Once Redshift locates the blocks with desired data, it will load those blocks into memory and will then perform the query across the loaded data.
Queries will run the fastest in Redshift when it only has to load the fewest possible blocks from disk. Therefore, it is best to use a SORTKEY that commonly matches WHERE clauses, such as timestamps where data is often restricted by date ranges. Sometimes it is worth setting the SORTKEY to the same column as the DISTKEY even though they are used for different purposes.
Zone maps can be viewed via the STV_BLOCKLIST virtual system table. Each row in this table includes:
Table ID
Column ID
Block Number
Minimum Value of the field stored in this block
Maximum Value of the field stored in this block
Sorted/Unsorted flag
I suspect that the Sorted flag is set after the table is vacuumed. However, tables do not necessarily need to be vacuumed. For example, if data is always appended in timestamp order, then the data is already sorted on disk, allowing Zone Maps to work most efficiently.
You mention that your SORTKEY is "a composite key using 3 fields". This might not be the best SORTKEY to use. It could be worth running some timing tests against tables with different SORTKEYs to determine whether the composite SORTKEY is better than using a single SORTKEY. The composite key would probably perform best if all 3 fields are often used in WHERE clauses.
I have a large set of data on S3 in the form of a few hundred CSV files that are ~1.7 TB in total (uncompressed). I am trying to copy it to an empty table on a Redshift cluster.

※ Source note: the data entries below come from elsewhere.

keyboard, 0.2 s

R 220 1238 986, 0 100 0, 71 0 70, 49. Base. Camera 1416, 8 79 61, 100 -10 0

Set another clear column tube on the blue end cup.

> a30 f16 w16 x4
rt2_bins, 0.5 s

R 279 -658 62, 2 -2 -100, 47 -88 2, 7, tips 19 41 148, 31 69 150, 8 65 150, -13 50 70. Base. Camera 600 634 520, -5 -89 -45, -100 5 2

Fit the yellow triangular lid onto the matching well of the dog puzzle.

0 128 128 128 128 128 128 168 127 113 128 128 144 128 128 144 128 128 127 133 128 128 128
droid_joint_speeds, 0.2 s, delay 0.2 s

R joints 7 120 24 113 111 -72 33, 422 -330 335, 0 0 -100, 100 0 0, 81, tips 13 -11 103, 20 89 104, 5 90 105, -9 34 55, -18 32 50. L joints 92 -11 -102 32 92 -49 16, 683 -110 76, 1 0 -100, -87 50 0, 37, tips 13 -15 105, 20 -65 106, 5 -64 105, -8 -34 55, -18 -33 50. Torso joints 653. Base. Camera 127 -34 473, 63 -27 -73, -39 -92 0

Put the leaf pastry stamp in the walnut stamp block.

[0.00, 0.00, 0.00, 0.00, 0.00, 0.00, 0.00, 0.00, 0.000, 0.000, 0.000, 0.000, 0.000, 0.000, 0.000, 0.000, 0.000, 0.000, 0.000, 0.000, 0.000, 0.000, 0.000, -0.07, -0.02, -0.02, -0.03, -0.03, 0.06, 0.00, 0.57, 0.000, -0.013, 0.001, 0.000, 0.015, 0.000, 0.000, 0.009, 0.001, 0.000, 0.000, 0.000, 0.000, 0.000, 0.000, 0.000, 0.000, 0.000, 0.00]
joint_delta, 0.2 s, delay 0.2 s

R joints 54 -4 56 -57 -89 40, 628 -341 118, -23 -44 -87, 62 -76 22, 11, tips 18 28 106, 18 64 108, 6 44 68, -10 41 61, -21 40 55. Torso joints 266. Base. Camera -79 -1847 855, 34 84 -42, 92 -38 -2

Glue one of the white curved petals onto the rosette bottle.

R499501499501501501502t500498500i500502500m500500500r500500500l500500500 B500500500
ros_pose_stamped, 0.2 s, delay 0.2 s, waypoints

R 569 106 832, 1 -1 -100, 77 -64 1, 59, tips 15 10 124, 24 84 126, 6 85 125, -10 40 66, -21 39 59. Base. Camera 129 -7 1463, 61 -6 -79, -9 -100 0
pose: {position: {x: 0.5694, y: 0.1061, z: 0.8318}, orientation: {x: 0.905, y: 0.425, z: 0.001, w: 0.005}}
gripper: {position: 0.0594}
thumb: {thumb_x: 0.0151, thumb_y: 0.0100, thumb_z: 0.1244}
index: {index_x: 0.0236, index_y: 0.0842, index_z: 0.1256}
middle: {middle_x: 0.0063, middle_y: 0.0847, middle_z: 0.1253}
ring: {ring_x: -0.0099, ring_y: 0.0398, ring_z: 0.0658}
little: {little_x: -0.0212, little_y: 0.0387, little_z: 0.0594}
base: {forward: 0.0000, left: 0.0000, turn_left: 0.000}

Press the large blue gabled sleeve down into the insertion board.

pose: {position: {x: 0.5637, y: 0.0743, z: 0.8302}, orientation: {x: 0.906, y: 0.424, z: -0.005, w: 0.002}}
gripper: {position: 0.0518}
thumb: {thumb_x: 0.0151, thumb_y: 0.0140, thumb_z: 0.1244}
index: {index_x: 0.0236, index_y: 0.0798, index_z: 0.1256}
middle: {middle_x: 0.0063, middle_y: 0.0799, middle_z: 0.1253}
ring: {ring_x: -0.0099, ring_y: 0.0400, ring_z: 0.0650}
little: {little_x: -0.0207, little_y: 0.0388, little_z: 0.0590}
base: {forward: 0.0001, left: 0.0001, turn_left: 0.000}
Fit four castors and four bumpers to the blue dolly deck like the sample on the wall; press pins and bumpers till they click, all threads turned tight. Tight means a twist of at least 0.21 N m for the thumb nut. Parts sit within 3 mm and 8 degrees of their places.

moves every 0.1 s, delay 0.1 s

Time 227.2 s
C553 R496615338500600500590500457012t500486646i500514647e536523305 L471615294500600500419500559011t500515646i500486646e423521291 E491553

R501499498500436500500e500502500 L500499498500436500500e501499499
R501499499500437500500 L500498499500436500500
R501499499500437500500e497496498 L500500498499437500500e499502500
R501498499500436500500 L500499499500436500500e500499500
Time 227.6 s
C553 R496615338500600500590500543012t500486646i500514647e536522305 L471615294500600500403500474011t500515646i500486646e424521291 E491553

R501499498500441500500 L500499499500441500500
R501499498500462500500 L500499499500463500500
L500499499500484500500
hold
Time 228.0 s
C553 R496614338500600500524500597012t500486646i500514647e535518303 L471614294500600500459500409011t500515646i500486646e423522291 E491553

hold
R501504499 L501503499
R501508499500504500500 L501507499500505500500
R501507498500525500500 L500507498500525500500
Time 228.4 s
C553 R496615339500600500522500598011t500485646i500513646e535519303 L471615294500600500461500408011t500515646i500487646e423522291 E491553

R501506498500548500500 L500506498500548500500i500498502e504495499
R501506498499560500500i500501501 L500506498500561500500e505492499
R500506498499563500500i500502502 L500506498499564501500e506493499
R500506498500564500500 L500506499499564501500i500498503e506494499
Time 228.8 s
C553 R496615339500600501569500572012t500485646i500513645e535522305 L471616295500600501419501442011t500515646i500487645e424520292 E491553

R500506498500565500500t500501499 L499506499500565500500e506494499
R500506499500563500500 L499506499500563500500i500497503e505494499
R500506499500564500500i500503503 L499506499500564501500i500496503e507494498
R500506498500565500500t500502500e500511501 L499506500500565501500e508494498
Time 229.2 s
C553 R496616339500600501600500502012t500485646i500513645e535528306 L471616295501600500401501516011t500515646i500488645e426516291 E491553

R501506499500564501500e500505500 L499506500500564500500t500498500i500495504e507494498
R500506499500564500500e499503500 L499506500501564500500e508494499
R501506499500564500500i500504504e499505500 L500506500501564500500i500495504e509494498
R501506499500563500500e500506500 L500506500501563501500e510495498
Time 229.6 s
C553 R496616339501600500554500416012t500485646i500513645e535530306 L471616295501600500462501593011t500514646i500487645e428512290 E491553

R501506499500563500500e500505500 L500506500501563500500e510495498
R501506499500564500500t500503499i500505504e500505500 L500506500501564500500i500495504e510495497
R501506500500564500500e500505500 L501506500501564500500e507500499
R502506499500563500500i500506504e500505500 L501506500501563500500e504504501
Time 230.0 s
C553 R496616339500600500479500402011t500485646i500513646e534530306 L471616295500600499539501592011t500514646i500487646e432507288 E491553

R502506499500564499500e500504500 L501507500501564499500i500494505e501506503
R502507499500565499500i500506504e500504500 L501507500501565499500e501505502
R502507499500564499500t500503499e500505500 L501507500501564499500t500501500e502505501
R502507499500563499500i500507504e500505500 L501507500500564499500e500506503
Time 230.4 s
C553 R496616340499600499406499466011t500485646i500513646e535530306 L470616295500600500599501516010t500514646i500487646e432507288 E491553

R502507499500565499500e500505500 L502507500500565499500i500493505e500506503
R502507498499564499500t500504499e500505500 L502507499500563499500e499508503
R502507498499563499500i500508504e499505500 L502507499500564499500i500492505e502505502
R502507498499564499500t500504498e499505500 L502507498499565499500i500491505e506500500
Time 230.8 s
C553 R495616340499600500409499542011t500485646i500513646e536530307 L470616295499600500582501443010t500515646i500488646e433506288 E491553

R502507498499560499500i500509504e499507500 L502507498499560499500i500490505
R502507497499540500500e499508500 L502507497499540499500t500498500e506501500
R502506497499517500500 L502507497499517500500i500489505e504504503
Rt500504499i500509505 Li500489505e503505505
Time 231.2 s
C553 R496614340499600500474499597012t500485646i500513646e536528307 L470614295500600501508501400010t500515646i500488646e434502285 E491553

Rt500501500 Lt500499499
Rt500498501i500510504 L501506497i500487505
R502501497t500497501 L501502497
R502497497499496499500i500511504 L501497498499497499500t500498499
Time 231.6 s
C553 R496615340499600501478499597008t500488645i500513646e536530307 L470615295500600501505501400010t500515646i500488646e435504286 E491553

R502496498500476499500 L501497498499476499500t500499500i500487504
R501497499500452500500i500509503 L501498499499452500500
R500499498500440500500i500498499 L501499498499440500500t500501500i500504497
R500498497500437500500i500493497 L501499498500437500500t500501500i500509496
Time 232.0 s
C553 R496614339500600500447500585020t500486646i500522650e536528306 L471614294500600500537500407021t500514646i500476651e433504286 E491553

The cluster is empty (no other tables) and has 10 dw2.large nodes. If I set a sort key on the table, the copy commands uses up all available disk space about 25% of the way through, and aborts. If there's no sort key, the copy completes successfully and never uses more than 45% of the available disk space. This behavior is consistent whether or not I also set a distribution key.
I don't really know why this happens, or if it's expected. Has anyone seen this behavior? If so, do you have any suggestions for how to get around it? One idea would be to try importing each file individually, but I'd love to find a way to let Redshift deal with that part itself and do it all in one query.
Got an answer to this from the Redshift team. The cluster needs free space of at least 2.5x the incoming data size to use as temporary space for the sort. You can upsize your cluster, copy the data, and resize it back down.
Each dw2.large box has 0.16 TB disk space. When you said you you have cluster of 10 nodes, total space available is around 1.6 TB.
You have mentioned that you have around 1.7 TB raw data ( uncompressed) to be loaded in redshift.
When you load data to redshift using copy commands redshift automatically compresses you data and load it table.
once you load any db table you can see compression encoding by below query
Select "column", type, encoding
from pg_table_def where tablename = 'my_table_name'
Once you load your data when table has no sort key. See what are compression are being applied.
I suggested you drop and create table each time when you load data for your testing So that compressions encoding will be analysed each time.Once you load your table using copy commands see below link and fire script to determine table size
http://docs.aws.amazon.com/redshift/latest/dg/c_analyzing-table-design.html
Since when you apply sort key for your table and load data , sort key also occupies some disk space.
Since table with out sort key need less disk space than table with sort key.
You need to make sure that compression are being applied to table.
When we have sort key applied it need more space to store. When you apply sort key you need to check if you are loading data in sorted order as well,so that data will be stored in sorted fashion. This we need to avoid vacuum command to sort table after data being loaded.